Palestinian Leaders Must Halt the Hatred - Andrea Levin (Boston Globe)

  • As renewed negotiations get underway between Israelis and Palestinians, it's vital for the success of the endeavor to identify what went wrong in earlier discussions.
  • Secretary of State John Kerry wisely stressed on July 30 the central aim of "ending the conflict" and the "end of claims" against Israel. These are basic tenets of any rational definition of peace and would mean, finally, the end of the drive to remove the Jewish state.

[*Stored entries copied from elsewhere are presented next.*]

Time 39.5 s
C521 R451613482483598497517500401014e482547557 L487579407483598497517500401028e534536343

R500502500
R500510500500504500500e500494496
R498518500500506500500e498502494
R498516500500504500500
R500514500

  • They would mean genuine acceptance by Palestinian Arabs of the sovereign rights of a Jewish nation in what is an overwhelmingly Muslim-dominated region.

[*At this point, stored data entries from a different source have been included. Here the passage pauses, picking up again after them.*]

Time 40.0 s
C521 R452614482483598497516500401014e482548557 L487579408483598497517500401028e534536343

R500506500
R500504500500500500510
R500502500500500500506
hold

  • Yet the Palestinian leadership over the two decades since the signing of the landmark Oslo Accords in 1993 has failed to prepare the Palestinian people for peace with their Jewish neighbors.
  • Official Palestinian media regularly glorify terrorist violence, deny Jewish ties to the Land of Israel, denigrate Jews in crude stereotypes, vow expulsion of the Jews, and claim all the territory between the Jordan River and the Mediterranean Sea as Palestine.
  • The cycle of indoctrination and violence cannot be broken without the Palestinians' own leadership acting to halt the hatred and declare clearly in Arabic to Arab audiences that Israel and its people have a rightful place in the Middle East.

    The writer is executive director and president of CAMERA, Committee for Accuracy in Middle East Reporting in America.